Chapter Ten
It wasn’t quite that simple, of course. It seemed like nothing was ever that simple, particularly with me around. But in this case, the complications were less the product of my tendency to attract bizarre complications, and more just a matter of scheduling. I had a few people to call, and between time zones and their scheduling patterns, none of them were going to be available for a while.
I ended up sitting at a diner to wait. It was a cheap greasy-spoon style of restaurant, just barely on the right side of trashy—the kind of place you go to because the bars are closed and you aren’t ready to go home yet. It was almost empty at this hour, and the building layout obviously hadn’t been intended as a restaurant, leaving some tables in very out-of-the-way corners.
It was, in short, perfect for my needs. I wasn’t hungry, but as a place to sit and call shady people, this was pretty good. I ordered something to pick at, found a small table in the corner, and settled in to wait. I was alone, and it was quiet. Saori had gone to acquire a car, something she phrased in exactly that way. She hadn’t said how she planned to do that so casually, and I hadn’t asked.

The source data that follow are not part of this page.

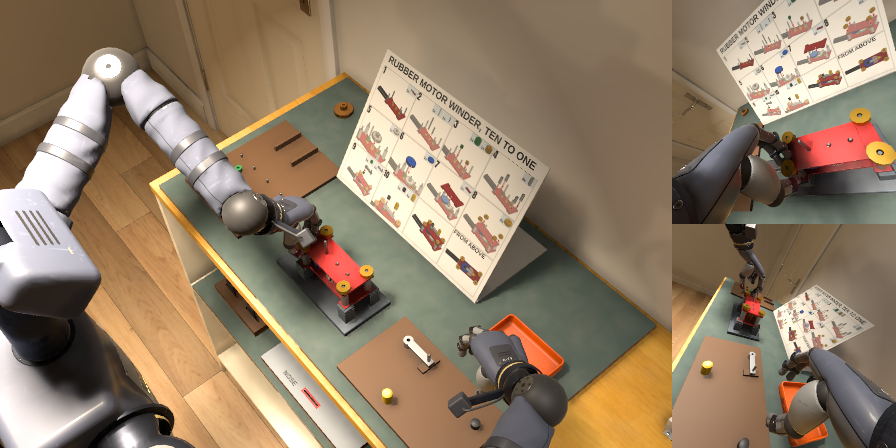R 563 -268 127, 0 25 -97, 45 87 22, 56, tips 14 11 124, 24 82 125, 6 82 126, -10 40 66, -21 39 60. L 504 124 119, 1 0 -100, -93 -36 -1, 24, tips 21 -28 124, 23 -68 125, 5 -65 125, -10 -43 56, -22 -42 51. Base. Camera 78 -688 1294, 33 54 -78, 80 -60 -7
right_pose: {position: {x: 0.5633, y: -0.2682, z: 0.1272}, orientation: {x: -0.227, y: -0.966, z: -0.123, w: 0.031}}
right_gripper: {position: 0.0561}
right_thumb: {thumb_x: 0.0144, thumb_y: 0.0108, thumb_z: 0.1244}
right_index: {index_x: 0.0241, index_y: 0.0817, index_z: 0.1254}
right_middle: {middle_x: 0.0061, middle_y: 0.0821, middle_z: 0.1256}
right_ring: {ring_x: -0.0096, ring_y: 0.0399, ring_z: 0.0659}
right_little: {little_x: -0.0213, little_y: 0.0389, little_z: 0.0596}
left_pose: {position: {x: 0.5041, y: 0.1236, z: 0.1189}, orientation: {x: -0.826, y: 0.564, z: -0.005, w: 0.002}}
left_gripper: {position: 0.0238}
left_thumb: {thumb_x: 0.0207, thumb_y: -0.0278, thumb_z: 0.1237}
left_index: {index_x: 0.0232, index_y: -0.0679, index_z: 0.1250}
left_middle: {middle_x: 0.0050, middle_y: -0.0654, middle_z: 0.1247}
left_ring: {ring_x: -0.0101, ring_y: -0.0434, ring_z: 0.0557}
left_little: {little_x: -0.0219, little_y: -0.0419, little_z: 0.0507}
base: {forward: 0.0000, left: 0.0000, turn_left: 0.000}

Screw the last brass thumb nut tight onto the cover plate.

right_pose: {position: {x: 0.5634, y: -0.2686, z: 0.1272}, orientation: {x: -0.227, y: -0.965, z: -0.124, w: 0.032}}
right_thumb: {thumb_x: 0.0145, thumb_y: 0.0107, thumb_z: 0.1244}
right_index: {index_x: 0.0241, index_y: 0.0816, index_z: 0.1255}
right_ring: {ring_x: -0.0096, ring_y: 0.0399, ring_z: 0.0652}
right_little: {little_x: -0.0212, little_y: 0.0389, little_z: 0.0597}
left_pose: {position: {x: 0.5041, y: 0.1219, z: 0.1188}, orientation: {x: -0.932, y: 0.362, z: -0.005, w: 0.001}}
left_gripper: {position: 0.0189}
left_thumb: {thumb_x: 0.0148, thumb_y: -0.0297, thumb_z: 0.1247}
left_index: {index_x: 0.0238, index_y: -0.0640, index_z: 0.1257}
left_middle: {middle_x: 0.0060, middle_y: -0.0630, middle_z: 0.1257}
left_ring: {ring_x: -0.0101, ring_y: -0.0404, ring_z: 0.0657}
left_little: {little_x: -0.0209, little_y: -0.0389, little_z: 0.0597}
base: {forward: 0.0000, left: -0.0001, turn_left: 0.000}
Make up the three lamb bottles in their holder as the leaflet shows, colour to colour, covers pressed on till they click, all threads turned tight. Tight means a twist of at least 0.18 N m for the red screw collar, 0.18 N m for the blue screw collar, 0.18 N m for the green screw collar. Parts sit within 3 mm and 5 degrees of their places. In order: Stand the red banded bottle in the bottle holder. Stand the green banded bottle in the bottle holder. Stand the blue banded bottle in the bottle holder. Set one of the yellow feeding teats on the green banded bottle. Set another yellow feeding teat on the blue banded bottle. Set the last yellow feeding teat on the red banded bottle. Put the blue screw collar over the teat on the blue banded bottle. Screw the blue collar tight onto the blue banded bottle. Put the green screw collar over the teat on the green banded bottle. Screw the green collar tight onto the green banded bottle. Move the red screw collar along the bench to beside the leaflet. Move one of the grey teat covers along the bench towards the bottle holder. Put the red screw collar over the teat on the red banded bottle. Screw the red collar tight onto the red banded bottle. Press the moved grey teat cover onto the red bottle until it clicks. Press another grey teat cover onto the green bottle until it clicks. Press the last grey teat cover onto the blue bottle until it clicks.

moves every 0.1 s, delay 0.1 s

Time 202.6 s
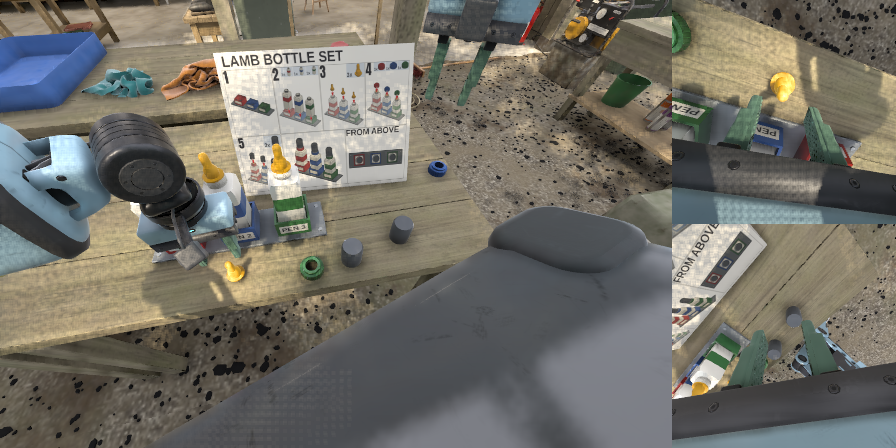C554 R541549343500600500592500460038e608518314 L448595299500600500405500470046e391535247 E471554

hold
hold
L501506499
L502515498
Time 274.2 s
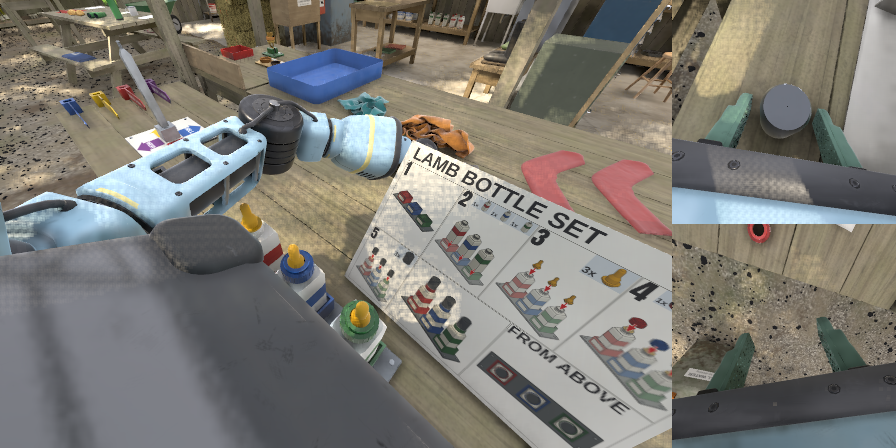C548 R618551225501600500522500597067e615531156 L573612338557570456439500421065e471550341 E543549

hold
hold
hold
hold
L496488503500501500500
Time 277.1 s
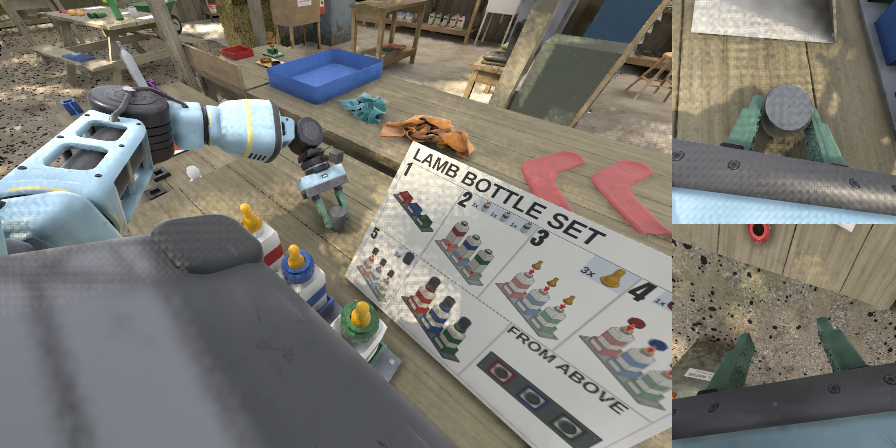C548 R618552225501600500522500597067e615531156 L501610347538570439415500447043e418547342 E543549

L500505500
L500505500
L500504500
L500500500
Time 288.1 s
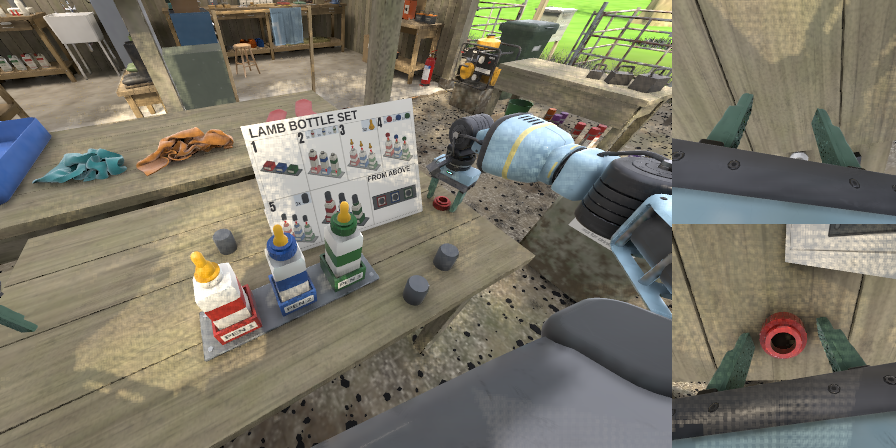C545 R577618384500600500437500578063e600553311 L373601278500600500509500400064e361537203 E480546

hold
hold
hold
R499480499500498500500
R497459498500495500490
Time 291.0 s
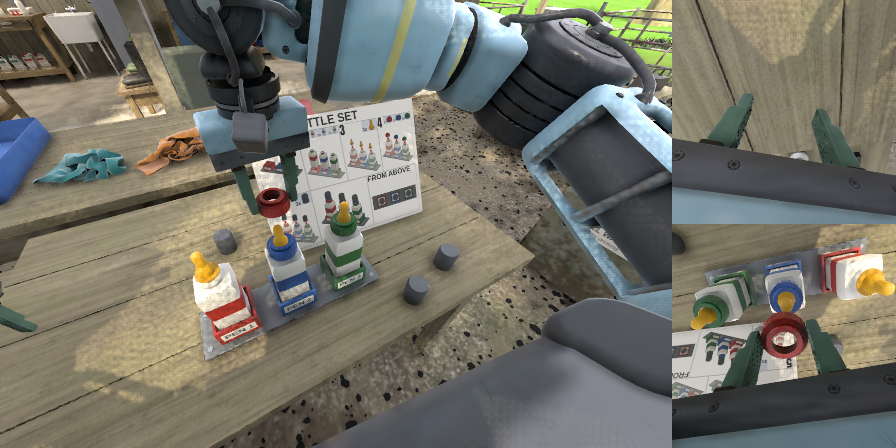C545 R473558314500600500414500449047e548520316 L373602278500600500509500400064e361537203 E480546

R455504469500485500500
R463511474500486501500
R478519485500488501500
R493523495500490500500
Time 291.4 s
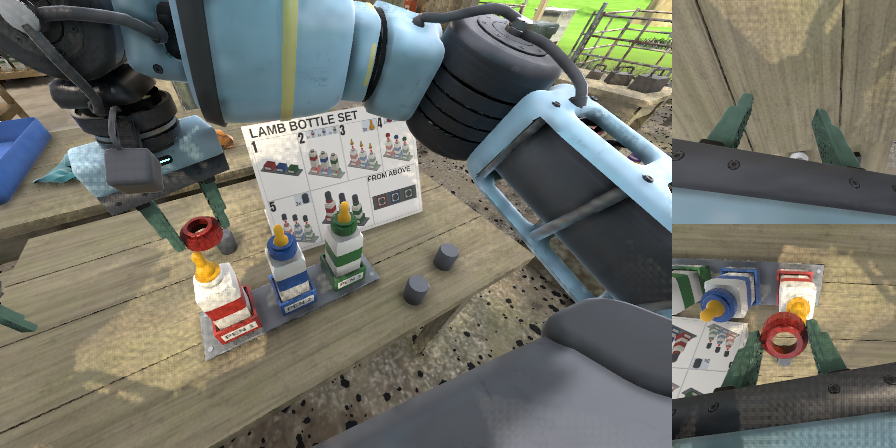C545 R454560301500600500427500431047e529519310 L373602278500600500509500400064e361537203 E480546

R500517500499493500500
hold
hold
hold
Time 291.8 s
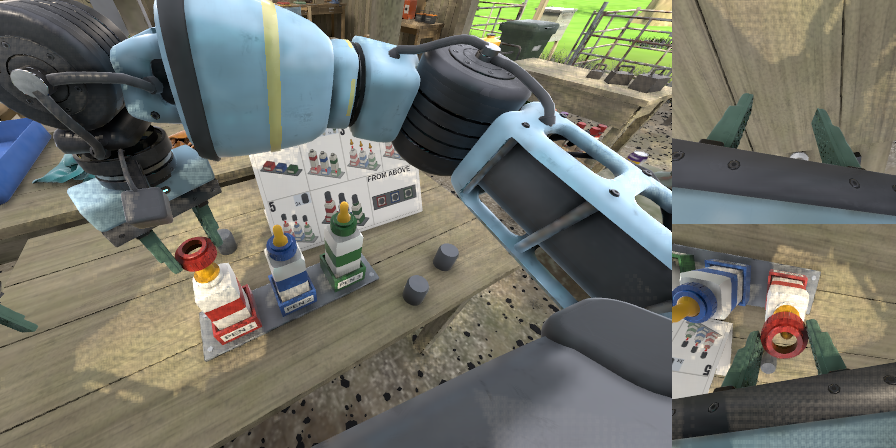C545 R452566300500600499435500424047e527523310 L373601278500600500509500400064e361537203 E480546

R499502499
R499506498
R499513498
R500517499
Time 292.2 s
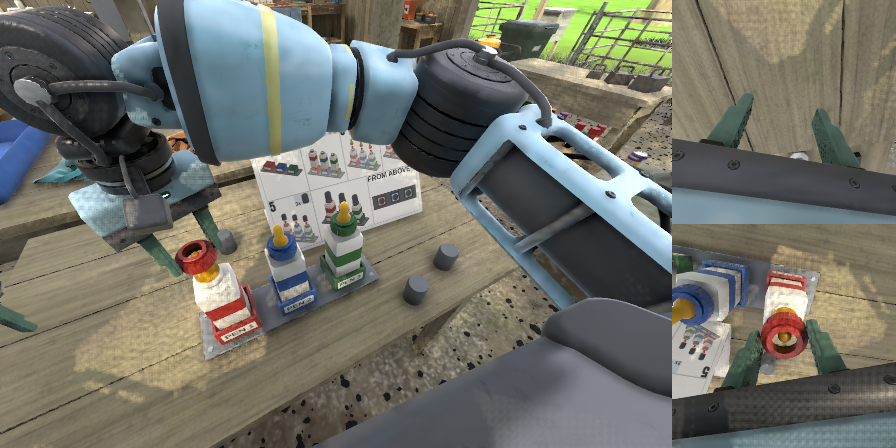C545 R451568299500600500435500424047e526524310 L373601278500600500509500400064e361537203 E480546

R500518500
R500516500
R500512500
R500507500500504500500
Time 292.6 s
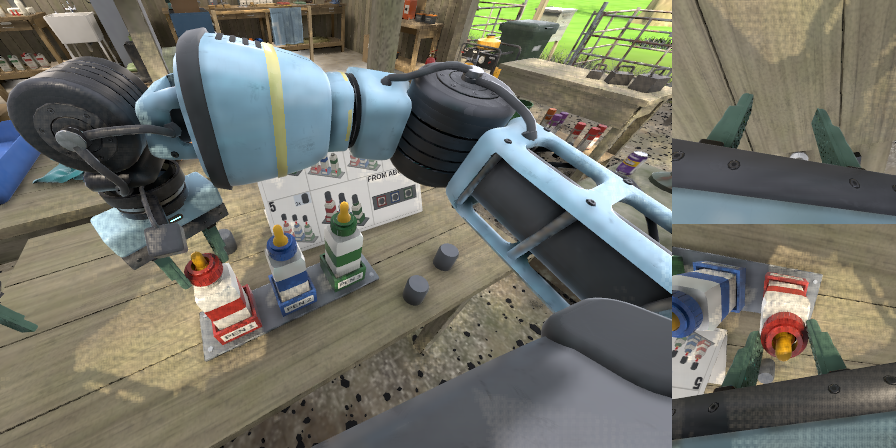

Once Raincloud heard how long I was going to take here, she’d opted to go with Saori without an instant of hesitation.
For the first time in a while, I was genuinely alone. Maybe that’s why Thorn showed up on the bench next to me, to keep me company.
The staff were watching the news, since there was so little work to do, and it was covering the explosion live. Made sense, really; it would be surprising if the local news weren’t covering a recent explosion of that scale. The cops hadn’t yet released a statement, but I did learn that two people had been confirmed dead and at least ten injured, all in the adjacent businesses.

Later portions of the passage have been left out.